While Schremser was familiar with the work happening around big data platforms like Apache Hadoop, he initially feared that a big data platform would be out of the company’s reach.
“Much of the local talent base here in Louisville comes from large companies enterprise organizations. As a result, many of these individuals specialize in Windows and .NET, said Schremser. “The typical crop of big data technologies, which rely on Linux, Java and even more ‘exotic’ languages like Scala, would have been a show stopper for us. We couldn’t move fast enough if we had to build on unfamiliar technologies from the OS up.”
After learning about Microsoft and Hortonworks Data Platform (HDP) for Windows at the Microsoft TechEd conference, Schremser realized it offered just what he needed: The scalability and commodity economics of Hadoop running on a technology platform that his team knew and trusted.

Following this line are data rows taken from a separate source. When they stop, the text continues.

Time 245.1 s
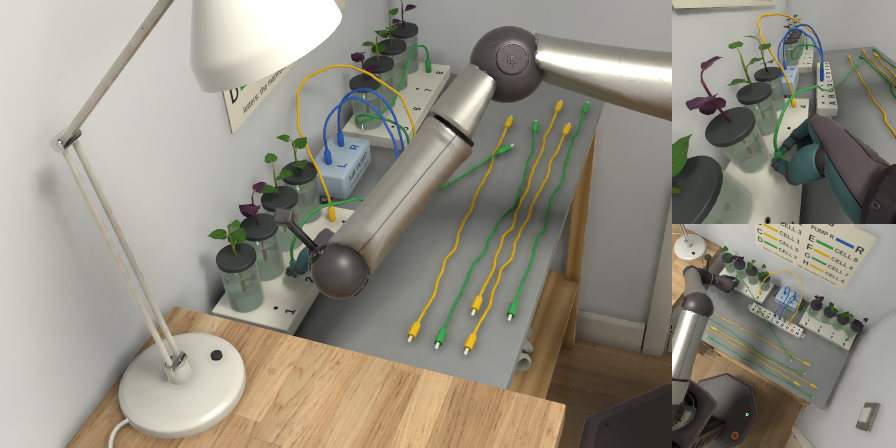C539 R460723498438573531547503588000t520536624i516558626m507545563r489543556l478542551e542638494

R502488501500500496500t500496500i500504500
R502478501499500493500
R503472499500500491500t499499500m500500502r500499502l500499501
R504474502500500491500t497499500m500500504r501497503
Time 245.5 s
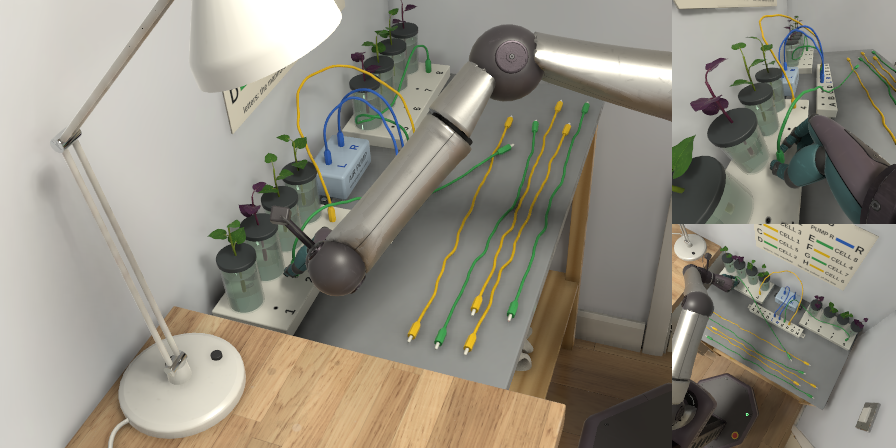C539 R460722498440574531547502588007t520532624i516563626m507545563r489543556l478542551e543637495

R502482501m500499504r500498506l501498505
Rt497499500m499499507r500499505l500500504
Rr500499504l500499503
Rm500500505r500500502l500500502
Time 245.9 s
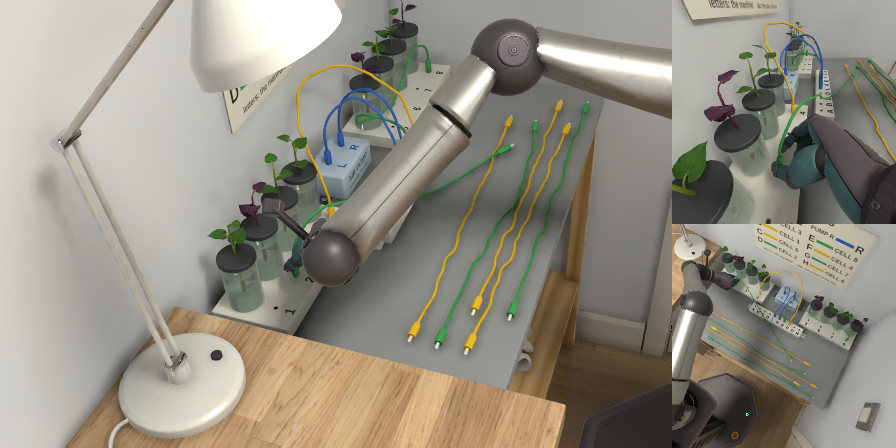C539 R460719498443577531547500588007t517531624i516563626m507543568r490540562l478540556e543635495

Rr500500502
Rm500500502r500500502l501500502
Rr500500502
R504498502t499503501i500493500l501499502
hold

To prove out his hunch, Schremser kicked off a proof-of-concept. Members of the data team at ZirMed quickly deployed a small Hadoop cluster running HDP for Windows 1.3 on 8 modestly configured machines—2 master nodes and 6 workers.
The team’s next win came equally quickly. Two weeks after standing up the cluster, the team completed loading the company’s key transactional data—9 years worth of electronics remittance data—into Hadoop.
Ready to put Hadoop to the ultimate test, the ZirMed team ran a battery of queries against the data in the cluster. The real-world queries they used fell into several buckets: those easily handled by the data warehouse, those that could be handled by the data warehouse but that required new aggregates to be created, and those that couldn’t be run on the data warehouse and had to be run against the source OLTP system. In each case, the Hadoop cluster bested the performance of the incumbent technology platform.
The most standout performance gains came from the most challenging queries: those that needed to be run against the OLTP system and that commonly required 24-48 hours to run in that environment. With HDP for Windows, the longest-running of these queries took only 25 minutes!
Now confident in his decision to turn to HDP for Windows, Schremser took the results to his CEO with his recommendation to move forward.
With the CEO’s nod, the team built a production Hadoop cluster running HDP for Windows 2.0. The 29 node cluster contains 1.2 PB of raw storage—of which 420 TB is usable considering replication—at a total hardware cost of $235,000. The company was used to paying $300,000 for 100TB of raw enterprise storage alone, (75-80 TB usable) with no processing power, and had invested over $750,000 when licenses and compute servers were factored in.
“With HDP for Windows we got a really resilient platform with 5 times the amount of usable storage, plus a ton of processing power, for about 30% of the cost of traditional enterprise technologies,” said Schremser.
Queries that took 25 minutes on the proof-of-concept cluster take 5 minutes now in the production environment. (With more data—the company continues to load transactions to the Hadoop cluster.) ZirMed’s team thinks they could optimize the query and get it down to 2 minutes, and they’re looking forward to adopting emerging Hadoop technologies like YARN and Tez to help them achieve even faster performance.
An additional benefit: because the data on Hadoop is accessible via Hive it is much easier for their team to work with. “It’s SQL. And anyone can write SQL,” says Schremser. “We expect our success with analytics and Hadoop to have a dramatic effect on ZirMed’s business, allowing us to increase customer satisfaction and create new revenue streams,” said Butts. “This is the first time in my career that I’ve seen technology move faster than the business.”
As a result of the company’s successful “Analytics 3.0” endeavor, ZirMed has begun to articulate an expanded vision of the next generation of health management, powered by data and analytics.
“We believe that the future of healthcare is in marrying data from financial and clinical applications with other public and private data sets,” said Butts. “This will allow providers to deliver a higher level of care while enhancing financial results, and we’re excited to be at the forefront of this trend.”